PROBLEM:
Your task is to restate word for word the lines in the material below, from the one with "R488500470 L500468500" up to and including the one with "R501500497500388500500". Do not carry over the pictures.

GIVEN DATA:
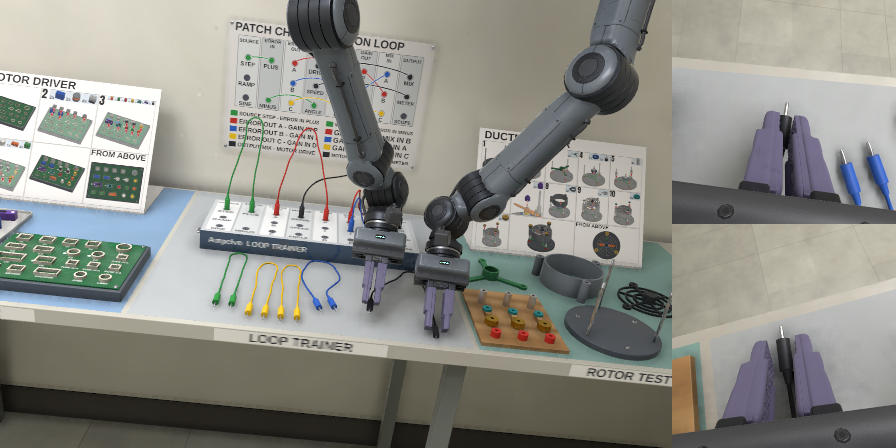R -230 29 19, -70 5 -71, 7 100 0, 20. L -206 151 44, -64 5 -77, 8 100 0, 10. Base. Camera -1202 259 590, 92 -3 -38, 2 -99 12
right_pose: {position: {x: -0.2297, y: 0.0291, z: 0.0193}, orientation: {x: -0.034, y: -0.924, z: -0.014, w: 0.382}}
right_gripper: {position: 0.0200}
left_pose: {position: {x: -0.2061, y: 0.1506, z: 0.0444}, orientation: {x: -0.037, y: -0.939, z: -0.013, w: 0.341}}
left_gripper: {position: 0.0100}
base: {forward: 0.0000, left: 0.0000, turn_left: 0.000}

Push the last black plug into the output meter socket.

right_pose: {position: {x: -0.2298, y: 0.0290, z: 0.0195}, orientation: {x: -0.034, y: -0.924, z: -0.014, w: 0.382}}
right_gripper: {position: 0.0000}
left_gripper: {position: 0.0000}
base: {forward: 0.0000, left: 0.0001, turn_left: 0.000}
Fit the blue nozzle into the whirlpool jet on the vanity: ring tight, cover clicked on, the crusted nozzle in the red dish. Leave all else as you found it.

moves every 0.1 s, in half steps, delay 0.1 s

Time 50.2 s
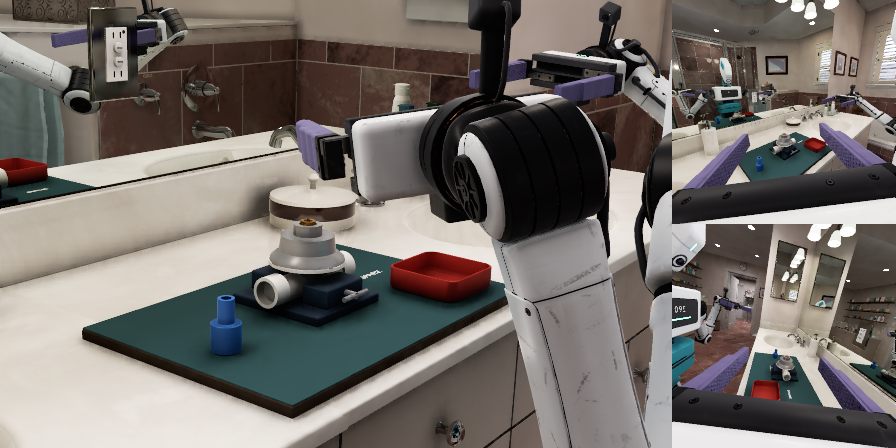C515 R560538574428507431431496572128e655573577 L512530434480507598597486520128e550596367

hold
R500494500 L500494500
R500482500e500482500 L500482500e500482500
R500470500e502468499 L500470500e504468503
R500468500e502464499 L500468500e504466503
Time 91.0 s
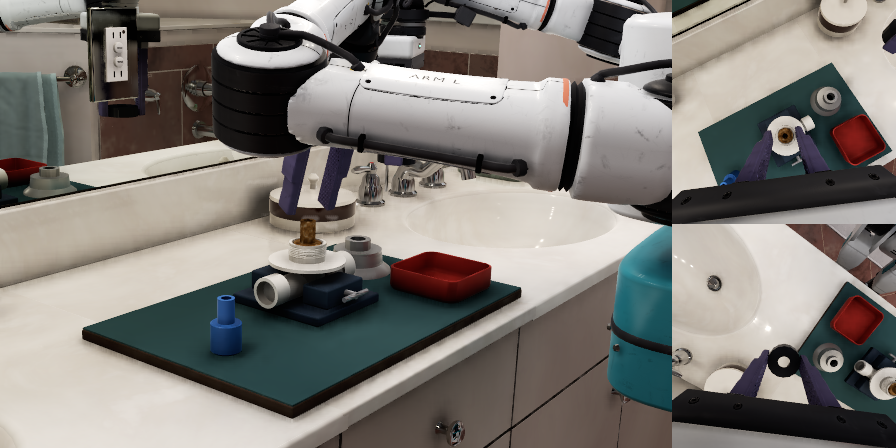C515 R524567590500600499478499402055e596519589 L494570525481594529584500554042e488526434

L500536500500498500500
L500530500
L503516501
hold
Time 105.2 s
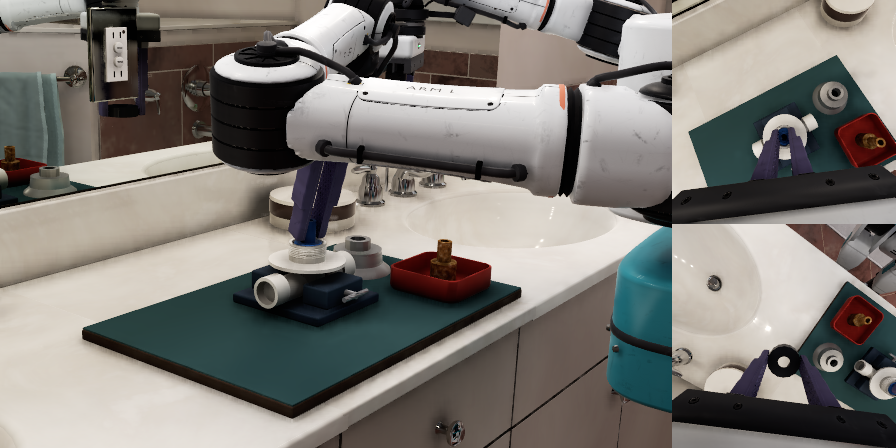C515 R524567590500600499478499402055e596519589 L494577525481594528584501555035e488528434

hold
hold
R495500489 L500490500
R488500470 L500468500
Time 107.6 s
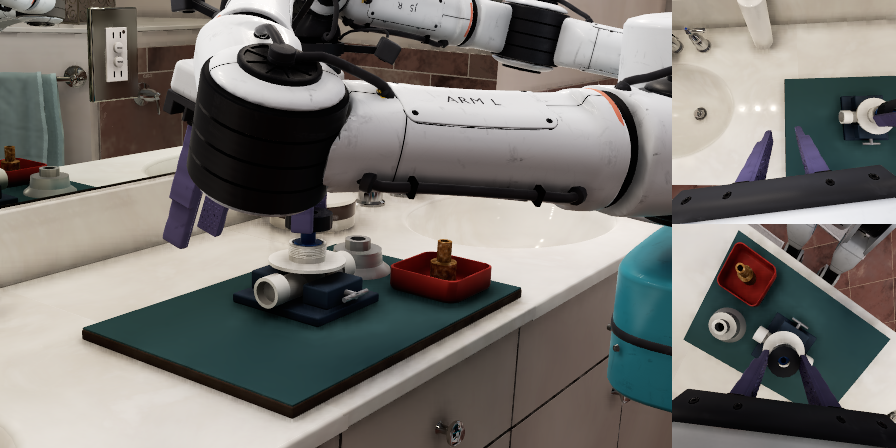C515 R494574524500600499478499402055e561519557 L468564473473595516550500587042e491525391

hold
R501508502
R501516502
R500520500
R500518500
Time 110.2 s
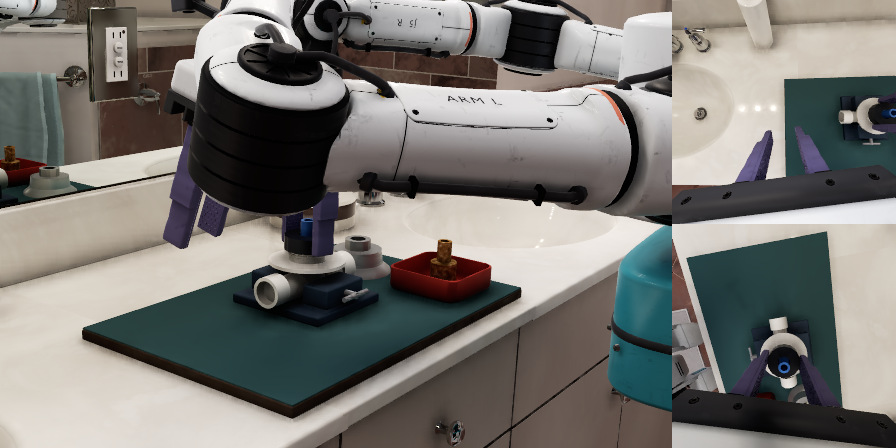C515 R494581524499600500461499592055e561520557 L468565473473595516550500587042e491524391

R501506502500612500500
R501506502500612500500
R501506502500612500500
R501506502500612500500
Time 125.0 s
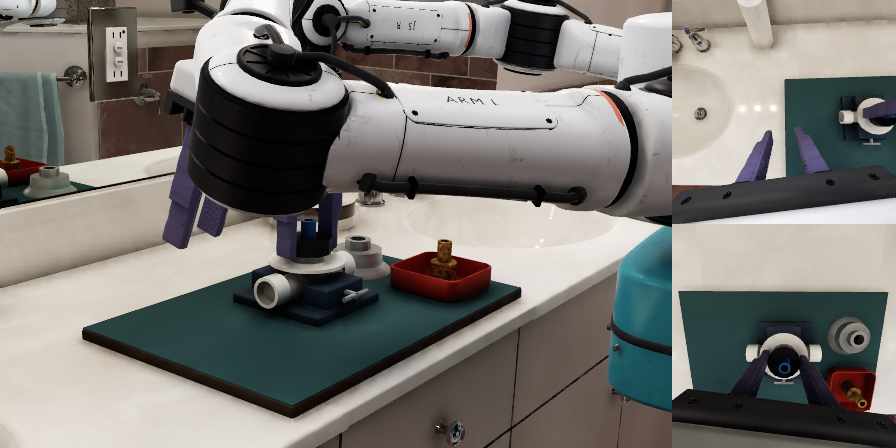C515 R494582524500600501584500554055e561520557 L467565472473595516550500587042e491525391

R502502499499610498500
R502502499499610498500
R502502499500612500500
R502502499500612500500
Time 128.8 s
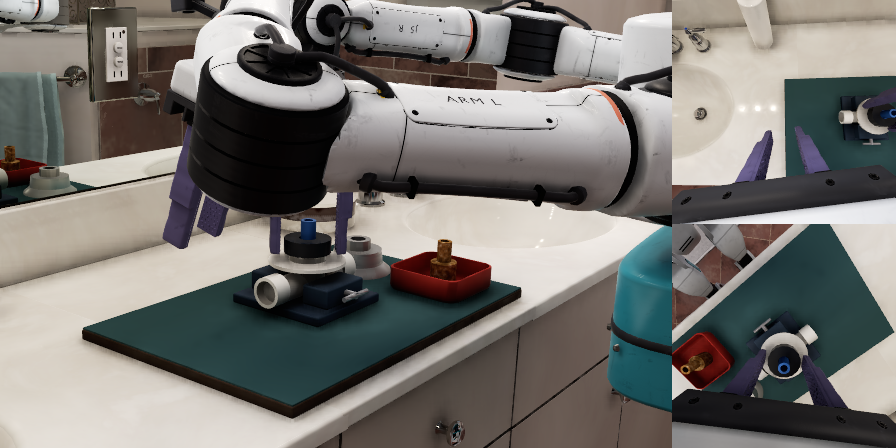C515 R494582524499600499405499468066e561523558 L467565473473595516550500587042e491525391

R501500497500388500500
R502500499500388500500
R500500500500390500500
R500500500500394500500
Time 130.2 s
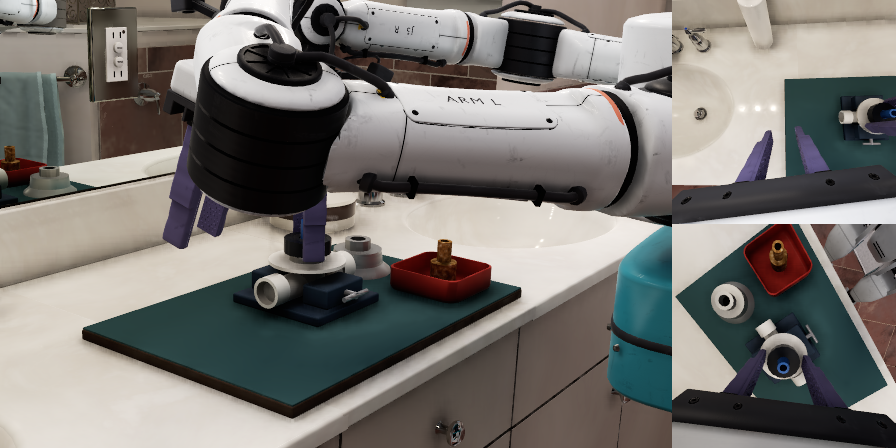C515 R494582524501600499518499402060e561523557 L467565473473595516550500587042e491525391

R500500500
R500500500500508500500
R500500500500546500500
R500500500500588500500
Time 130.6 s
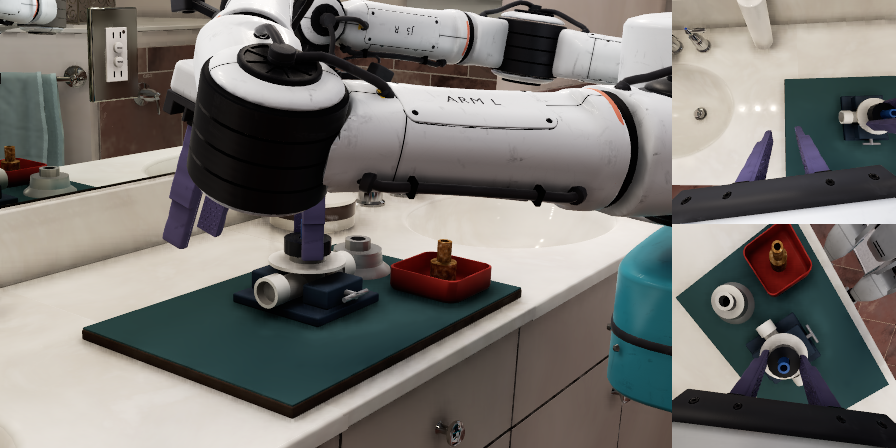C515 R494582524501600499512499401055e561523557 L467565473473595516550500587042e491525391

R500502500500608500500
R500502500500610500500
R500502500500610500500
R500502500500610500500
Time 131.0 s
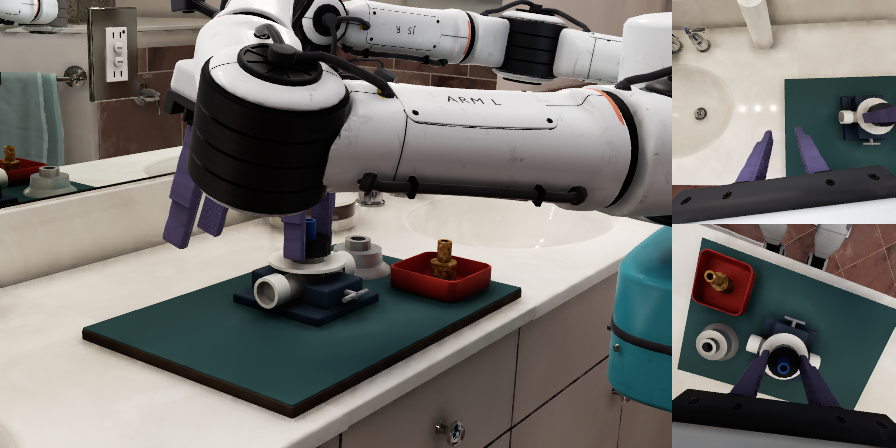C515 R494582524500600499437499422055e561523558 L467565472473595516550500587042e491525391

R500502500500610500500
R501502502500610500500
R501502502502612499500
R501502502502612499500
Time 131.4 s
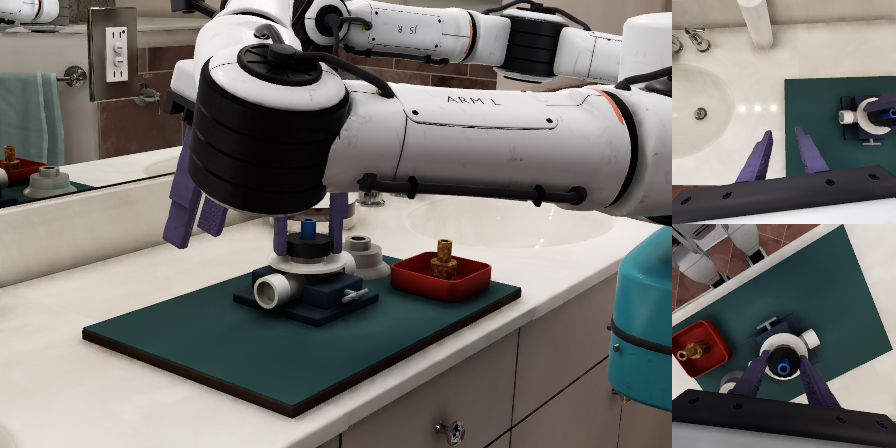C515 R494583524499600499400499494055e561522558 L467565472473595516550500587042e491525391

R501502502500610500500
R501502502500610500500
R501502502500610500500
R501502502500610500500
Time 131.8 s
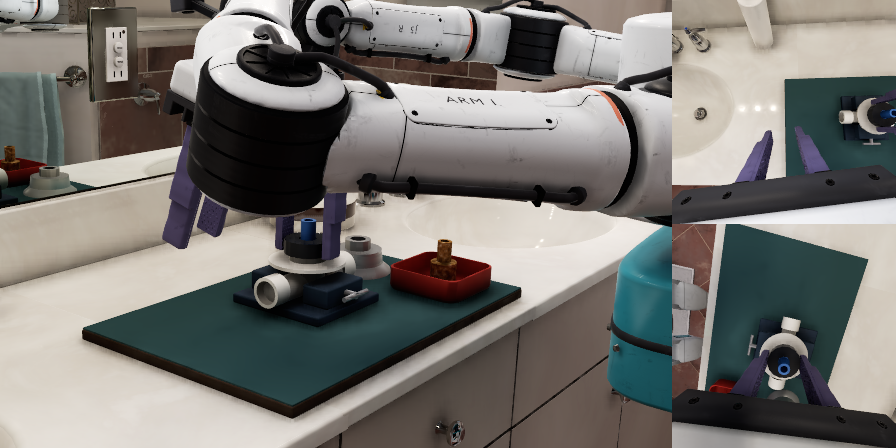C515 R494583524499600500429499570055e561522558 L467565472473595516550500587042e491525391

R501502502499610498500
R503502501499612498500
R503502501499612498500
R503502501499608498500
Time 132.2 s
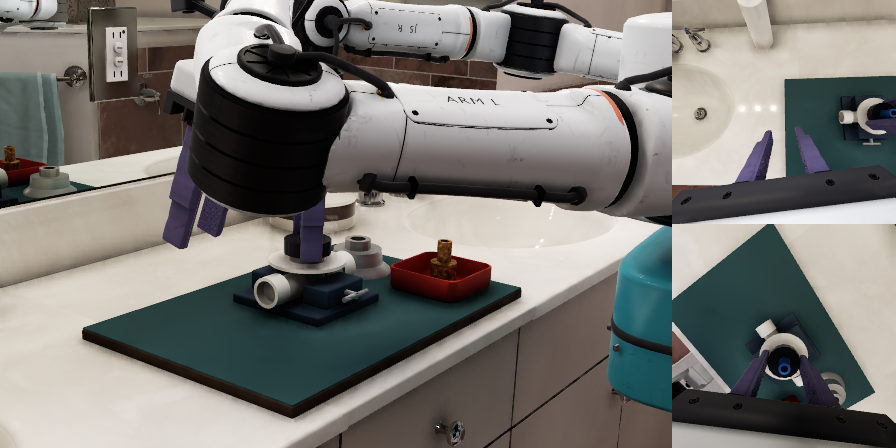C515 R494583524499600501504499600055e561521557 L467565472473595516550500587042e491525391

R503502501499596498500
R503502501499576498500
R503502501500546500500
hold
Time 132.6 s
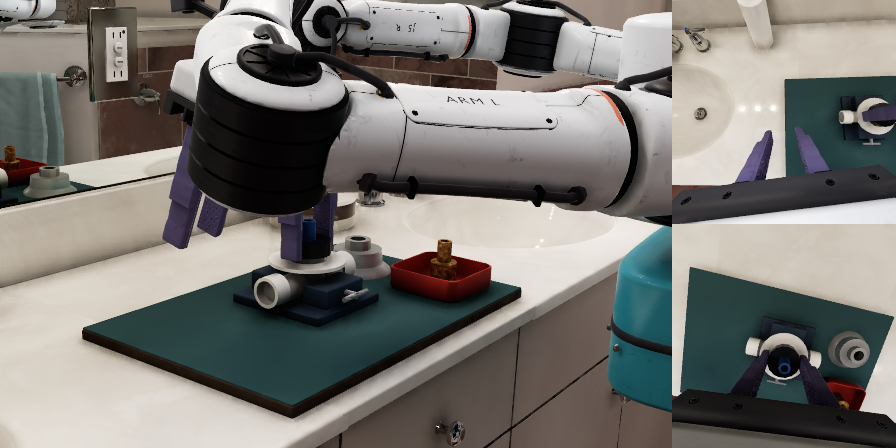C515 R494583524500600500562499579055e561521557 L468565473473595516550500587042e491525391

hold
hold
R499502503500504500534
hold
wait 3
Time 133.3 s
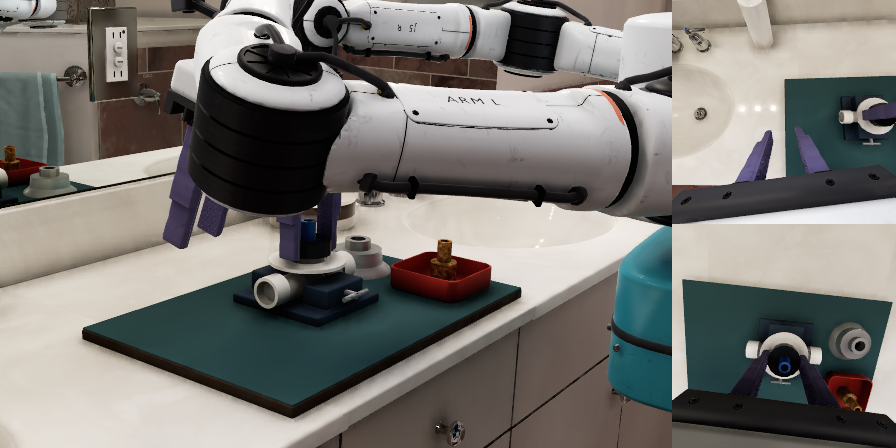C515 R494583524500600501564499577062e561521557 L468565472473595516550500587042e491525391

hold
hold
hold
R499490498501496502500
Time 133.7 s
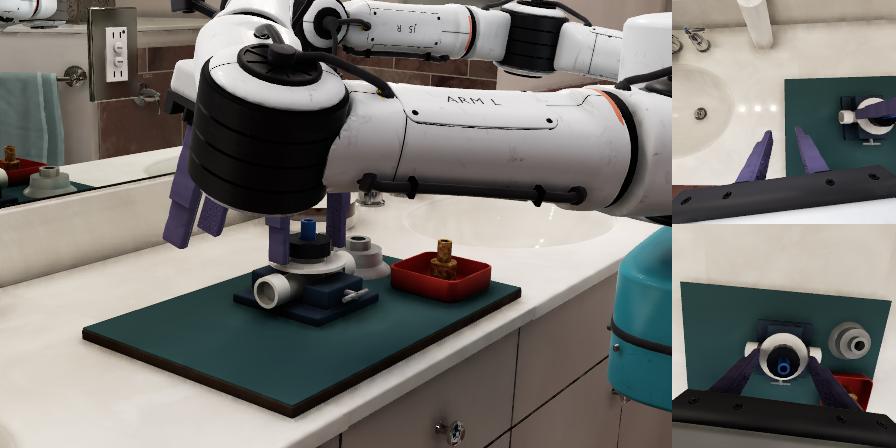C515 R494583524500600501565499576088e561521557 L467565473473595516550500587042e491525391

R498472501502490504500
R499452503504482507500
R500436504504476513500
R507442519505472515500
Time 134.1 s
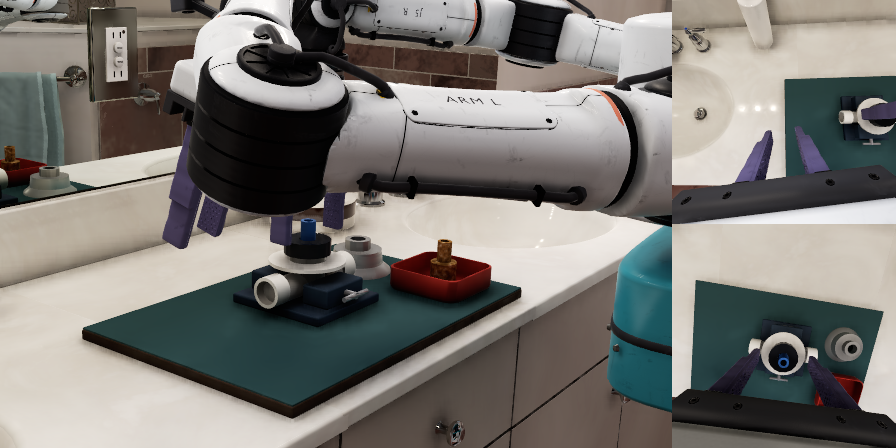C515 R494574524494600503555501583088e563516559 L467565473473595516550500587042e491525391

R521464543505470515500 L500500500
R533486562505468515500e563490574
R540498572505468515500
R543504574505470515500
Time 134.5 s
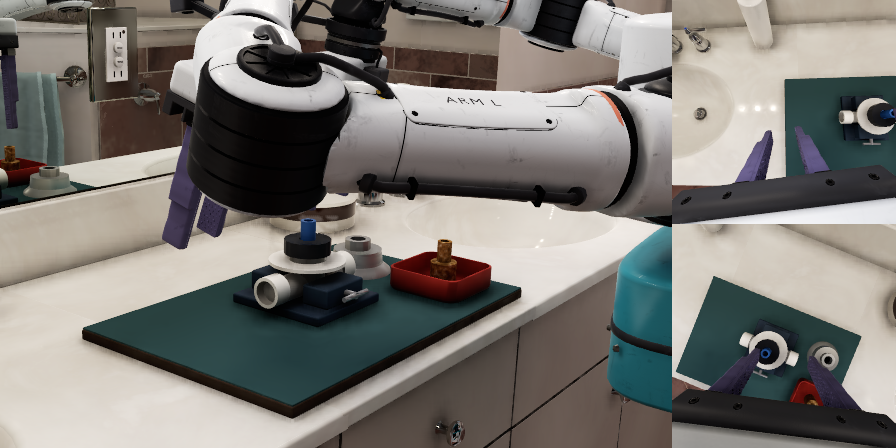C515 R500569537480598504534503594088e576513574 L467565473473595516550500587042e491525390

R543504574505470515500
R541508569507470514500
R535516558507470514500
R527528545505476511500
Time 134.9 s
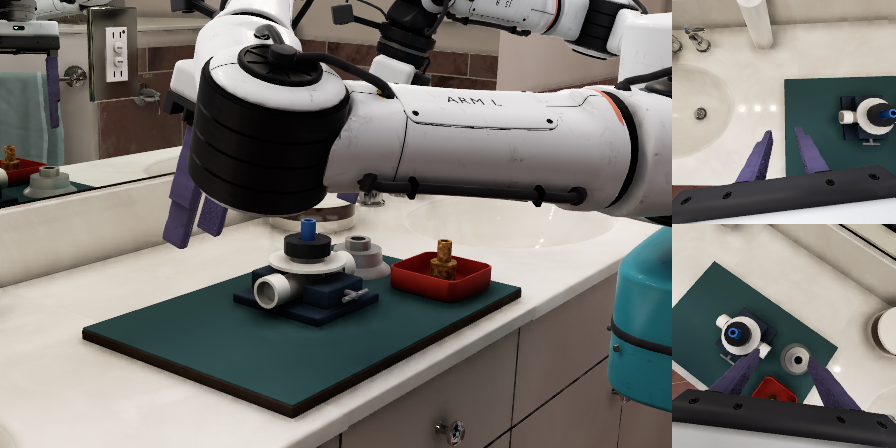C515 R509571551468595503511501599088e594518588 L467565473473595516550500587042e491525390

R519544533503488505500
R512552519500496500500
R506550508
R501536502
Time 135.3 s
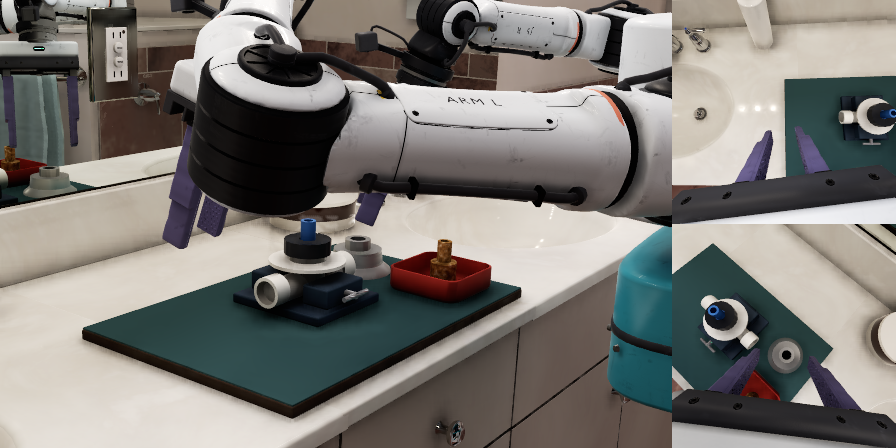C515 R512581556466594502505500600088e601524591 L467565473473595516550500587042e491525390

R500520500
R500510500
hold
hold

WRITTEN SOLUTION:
R488500470 L500468500
Time 107.6 s
C515 R494574524500600499478499402055e561519557 L468564473473595516550500587042e491525391

hold
R501508502
R501516502
R500520500
R500518500
Time 110.2 s
C515 R494581524499600500461499592055e561520557 L468565473473595516550500587042e491524391

R501506502500612500500
R501506502500612500500
R501506502500612500500
R501506502500612500500
Time 125.0 s
C515 R494582524500600501584500554055e561520557 L467565472473595516550500587042e491525391

R502502499499610498500
R502502499499610498500
R502502499500612500500
R502502499500612500500
Time 128.8 s
C515 R494582524499600499405499468066e561523558 L467565473473595516550500587042e491525391

R501500497500388500500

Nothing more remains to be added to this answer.